ARP request packets are smaller than ICMP ping packets, so it is recommended that you configure SSG autologoff to use ARP ping in scenarios in which hosts are directly connected. For more information about SSG autologoff that uses ARP ping, see the ssg auto-logoff arp command reference page.
The following example shows how to enable SSG autologoff. SSG will use ICMP ping to detect connectivity to hosts.
Router(config)# ssg auto-logoff icmp interval 60 timeout 300 packets 3
|
|
---|---|
Configures the SSG to automatically log off hosts that have lost connectivity with SSG and to use the ARP ping mechanism to detect connectivity. |
ARP—Address Resolution Protocol.
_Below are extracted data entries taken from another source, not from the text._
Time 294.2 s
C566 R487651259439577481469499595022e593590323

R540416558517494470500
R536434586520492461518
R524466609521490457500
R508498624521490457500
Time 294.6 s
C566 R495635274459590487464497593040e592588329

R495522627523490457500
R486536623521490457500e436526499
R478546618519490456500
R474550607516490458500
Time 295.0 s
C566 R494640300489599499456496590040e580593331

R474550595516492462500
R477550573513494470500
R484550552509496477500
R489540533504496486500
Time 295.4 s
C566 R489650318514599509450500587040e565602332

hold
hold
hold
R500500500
Internet protocol used to map an IP address to a MAC address.
DHCP—Dynamic Host Configuration Protocol. Protocol that provides a mechanism for allocating IP addresses dynamically so that addresses can be reused when hosts no longer need them.
ICMP—Internet Control Message Protocol. Network-layer Internet protocol that reports errors and provides other information relevant to IP packet processing.
SESM—Subscriber Edge Services Manager. Successor product to the Cisco SSD. SESM is part of a Cisco solution that allows subscribers of digital subscriber lines (DSL), cable, wireless, and dial-up to simultaneously access multiple services.
SNMP—Simple Network Management Protocol. Network management protocol used almost exclusively in TCP/IP networks. SNMP provides a means of monitoring and controlling network devices and managing configurations, statistics collection, performance, and security.
SSD—Service Selection Dashboard. The SSD server is a customizable web-based application that works with the Cisco SSG to allow end customers to log in to and disconnect from proxy and pass-through services through a standard Web browser.
SSG—Service Selection Gateway.
VPDN—virtual private dial-up network. A VPDN is a network that extends remote access to a private network using a shared infrastructure.